Posted on Saturday, Feb 15th 2020

Sramana Mitra: Let’s talk a bit about how you built the company. You started in 2002. How did you get your first customers? How did you acquire them? Where did you focus? What was the positioning? 

Anthony Minessale: When we worked on the open source project, our primary focus was providing functionality to the missing piece. Open source is not a distinction in that early stages between end user and a customer.

Sramana Mitra: Obviously, open source needs to be monetized. In commercial open source, you have to provide either support or premium services. My question is more around that. Where was the monetization coming from? Which customers were monetizing?

Anthony Minessale: What naturally happened as a result of our popularity is, enterprise companies were starting to have larger requirements. It created an environment to build a RedHat model. We maintained functionalities that companies depend on in exchange for recurring revenue.
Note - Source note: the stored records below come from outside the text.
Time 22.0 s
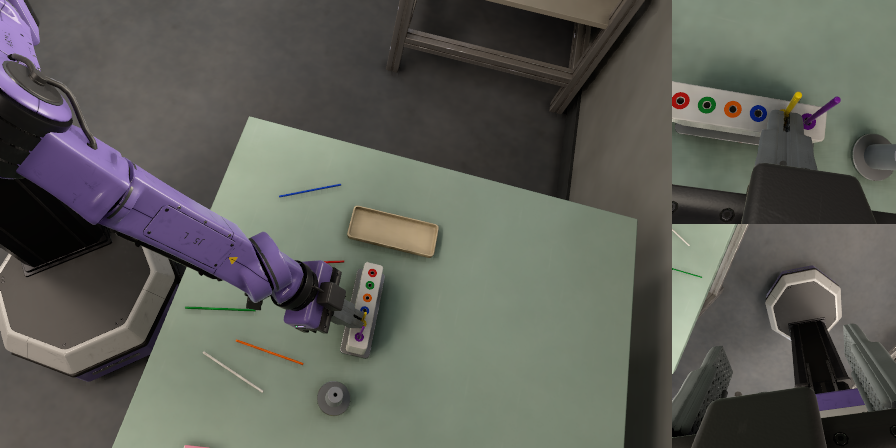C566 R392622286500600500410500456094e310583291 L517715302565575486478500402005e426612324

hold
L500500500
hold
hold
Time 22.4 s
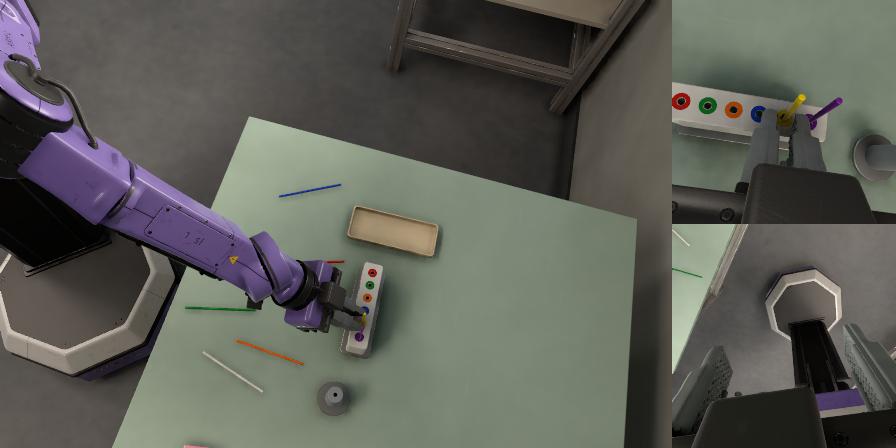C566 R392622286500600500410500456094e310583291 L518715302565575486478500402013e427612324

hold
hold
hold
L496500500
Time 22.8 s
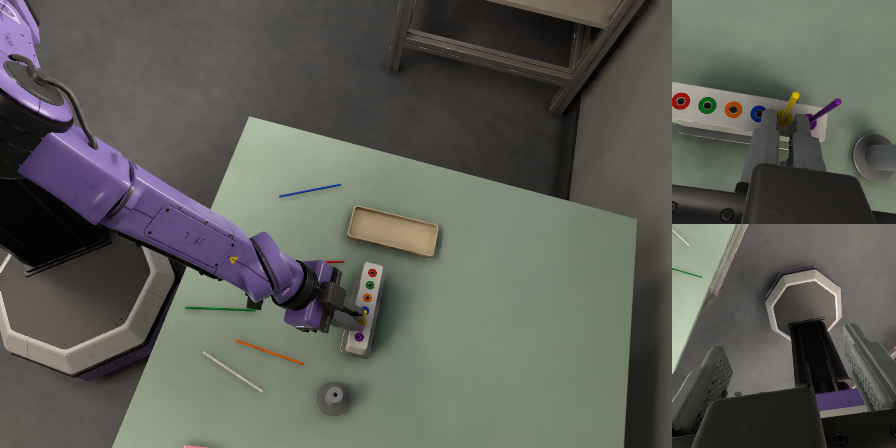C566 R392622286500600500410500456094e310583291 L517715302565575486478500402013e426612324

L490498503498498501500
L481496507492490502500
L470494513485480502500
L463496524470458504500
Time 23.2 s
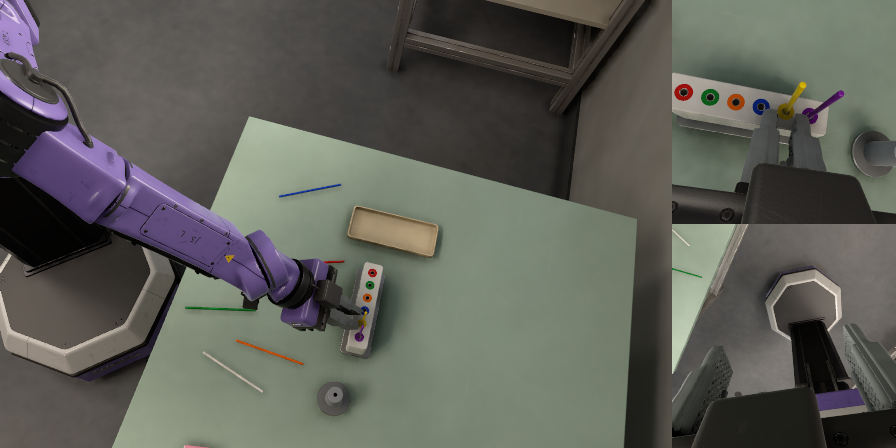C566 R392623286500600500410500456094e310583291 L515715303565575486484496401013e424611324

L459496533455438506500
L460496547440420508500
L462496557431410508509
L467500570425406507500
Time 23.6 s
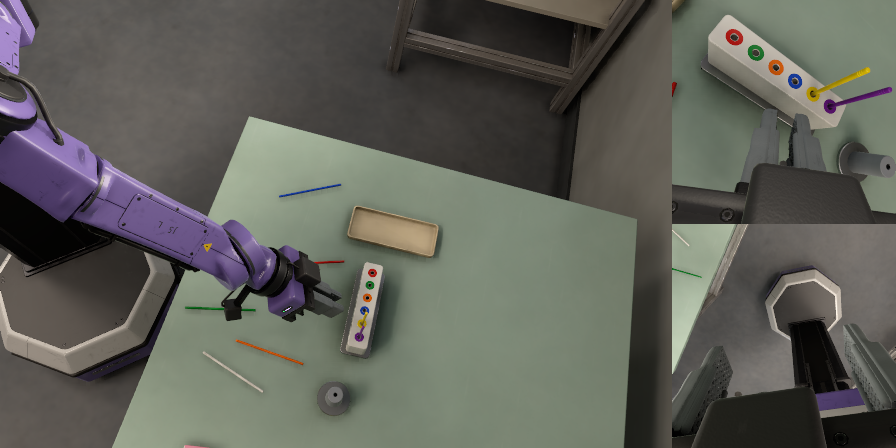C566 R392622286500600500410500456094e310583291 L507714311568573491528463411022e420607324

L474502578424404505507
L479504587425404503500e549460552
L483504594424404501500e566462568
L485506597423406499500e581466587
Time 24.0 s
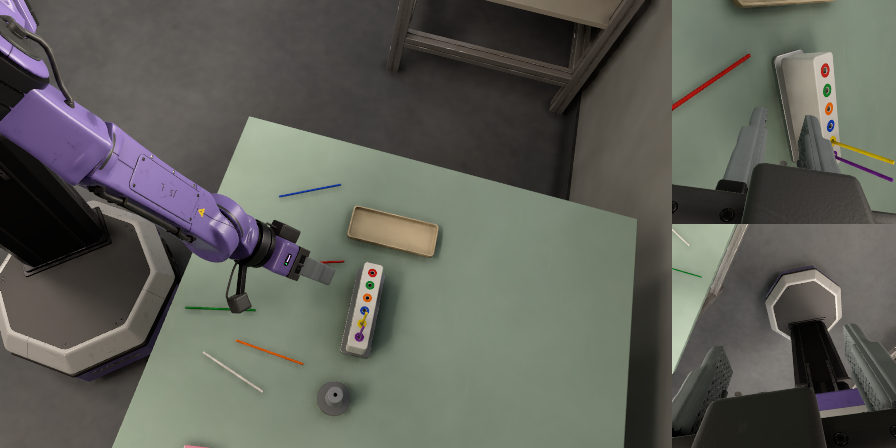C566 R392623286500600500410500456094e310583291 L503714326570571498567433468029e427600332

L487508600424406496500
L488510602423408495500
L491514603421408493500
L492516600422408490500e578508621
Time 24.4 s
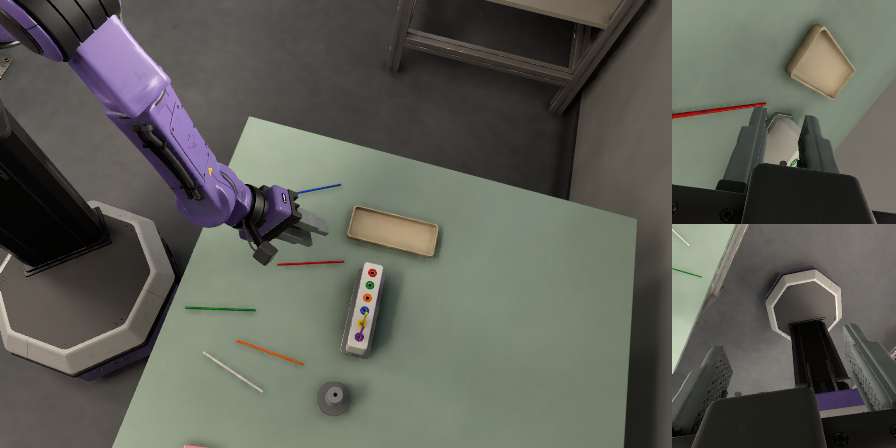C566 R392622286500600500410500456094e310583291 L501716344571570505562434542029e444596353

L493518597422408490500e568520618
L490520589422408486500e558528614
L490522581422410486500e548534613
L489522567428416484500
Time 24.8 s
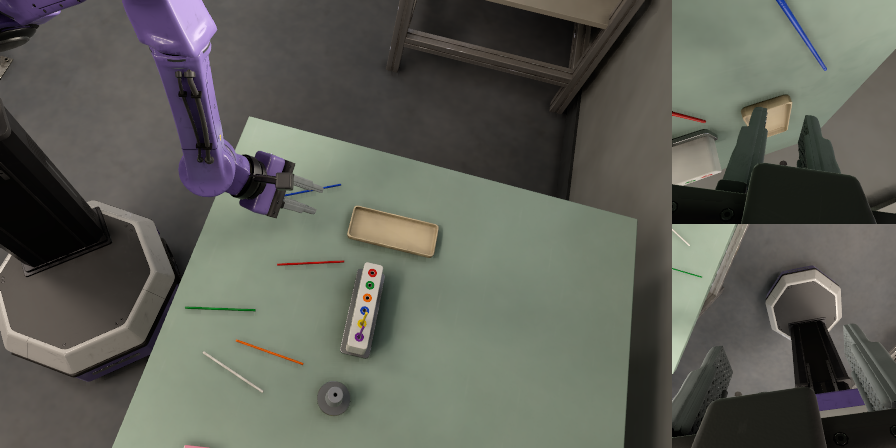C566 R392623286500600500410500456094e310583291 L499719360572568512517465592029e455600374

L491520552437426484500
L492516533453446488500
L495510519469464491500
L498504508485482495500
We got our first $2 million just from taking large enterprise companies and making sure they have the functions they needed.
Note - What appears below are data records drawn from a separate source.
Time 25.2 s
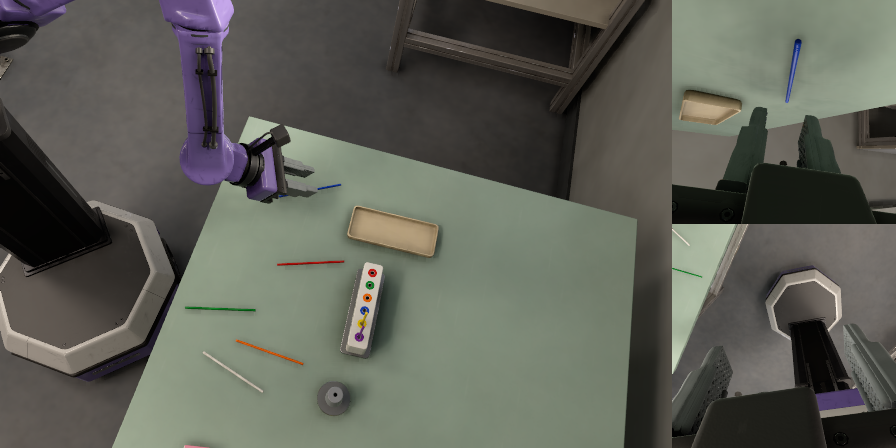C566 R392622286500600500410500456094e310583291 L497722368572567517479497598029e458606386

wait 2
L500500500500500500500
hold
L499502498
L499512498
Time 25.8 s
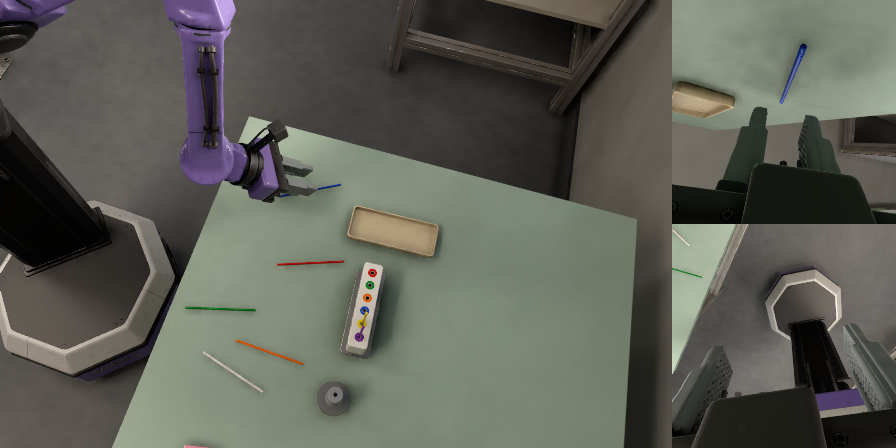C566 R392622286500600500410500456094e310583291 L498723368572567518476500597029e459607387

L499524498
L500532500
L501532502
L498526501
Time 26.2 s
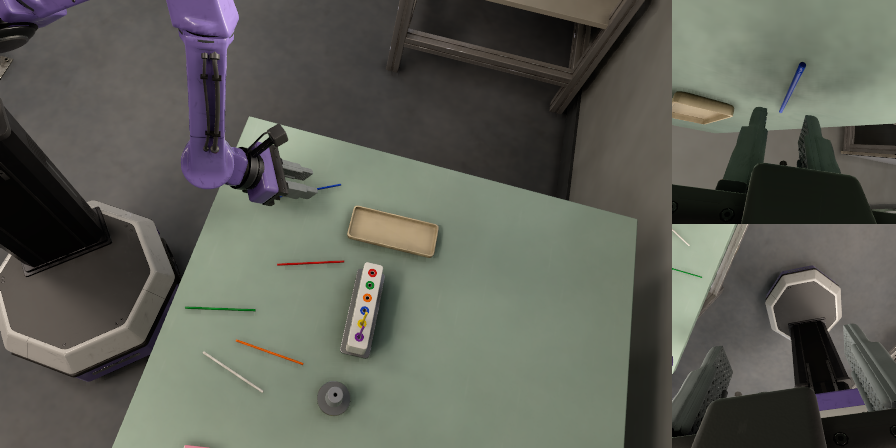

Sramana Mitra: How many enterprise customers added up to the $2 million in revenue?

Anthony Minessale: Roughly a hundred. Before we started SignalWire, we had this consultant company. That is an okay way to be successful, but it doesn’t scale. In order to keep up with the speed, you have to maintain a large number of developers and engineering networks.
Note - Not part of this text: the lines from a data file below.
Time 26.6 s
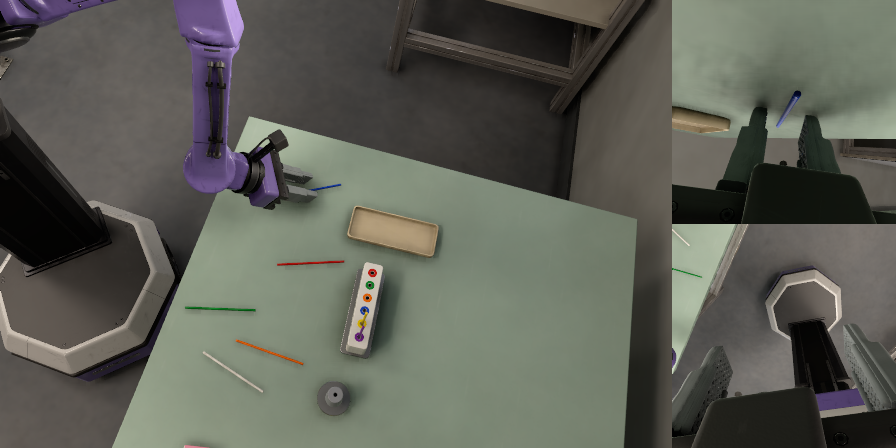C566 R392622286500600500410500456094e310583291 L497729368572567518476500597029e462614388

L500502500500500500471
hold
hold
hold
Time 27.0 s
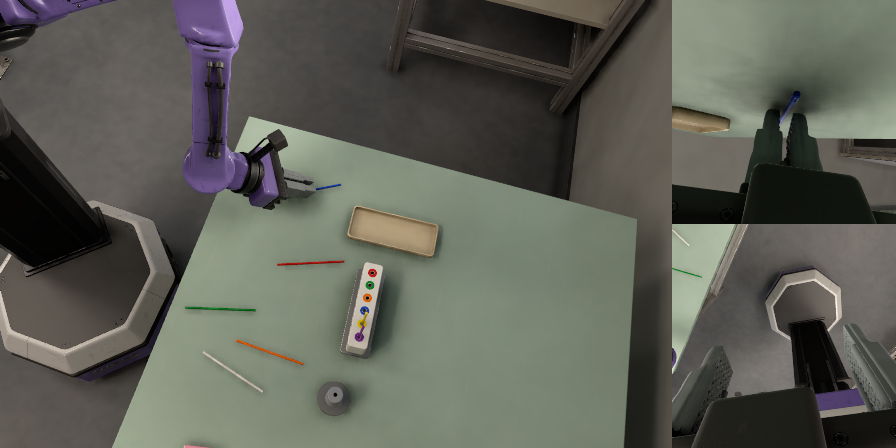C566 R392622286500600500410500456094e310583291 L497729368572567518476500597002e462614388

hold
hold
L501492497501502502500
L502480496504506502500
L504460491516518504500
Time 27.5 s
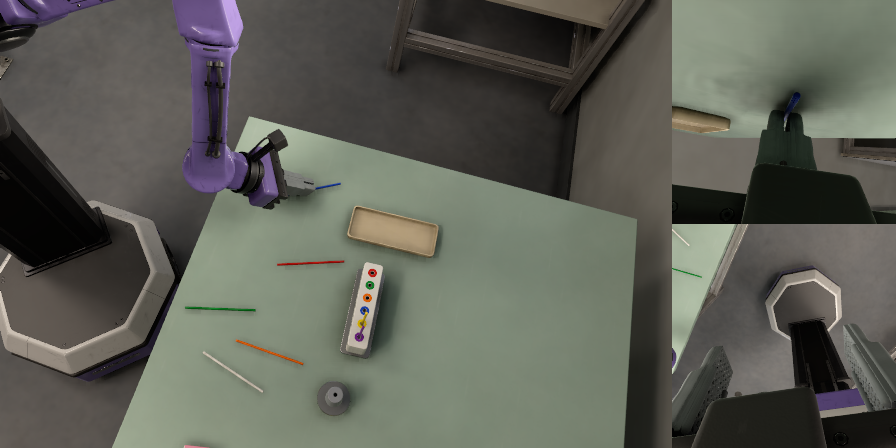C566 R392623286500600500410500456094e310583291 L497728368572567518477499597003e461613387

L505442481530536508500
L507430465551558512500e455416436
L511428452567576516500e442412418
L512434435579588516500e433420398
To make a real company, you can’t just be a mechanic for people. It doesn’t really scale. The whole premise of what we were trying to do is to reduce the requirement of having vast knowledge to be successful. That’s why we shifted from doing a consulting model to the cloud.

VoIP is the heart of what we do. That allows us to be able to use the internet as our network instead of having to have telephone poles. That needs to work in order for us to be successful. That requires the internet in the first place.

Our industry has been in the cloud since it was born. Moving it to the cloud isn’t that big a deal for us. We have been doing it the whole time. The rest of the world is slowly learning what it’s like to move away from that kind of thing. With the way that we built things now, you can start a new company that needs a million minutes worth of telecom to be routed properly and stored in a remote storage. That’s pretty difficult to build from scratch.

We do all the work for the customers. That’s the difference. It’s either helping people keep reinventing the wheel, or make a really nice wheel and sell that wheel.

Sramana Mitra: The first $2 million in revenue that you did was services revenue. Then you moved towards product?

Anthony Minessale: Yes.

Sramana Mitra: When you moved to product, what was the productization strategy? What did you productize?

Anthony Minessale: We productized the idea of manipulating telecom through APIs and making communications programmable. The idea is that you want to have a telephone embedded on your website so that whenever you click a button, you can call somebody straight from the website, or you want to be able to have a regular phone number that’s hosted by a server that can forward the calls or record the calls. You can answer the calls automatically. You write code in your language that will allow it to integrate. It can turn speech to text.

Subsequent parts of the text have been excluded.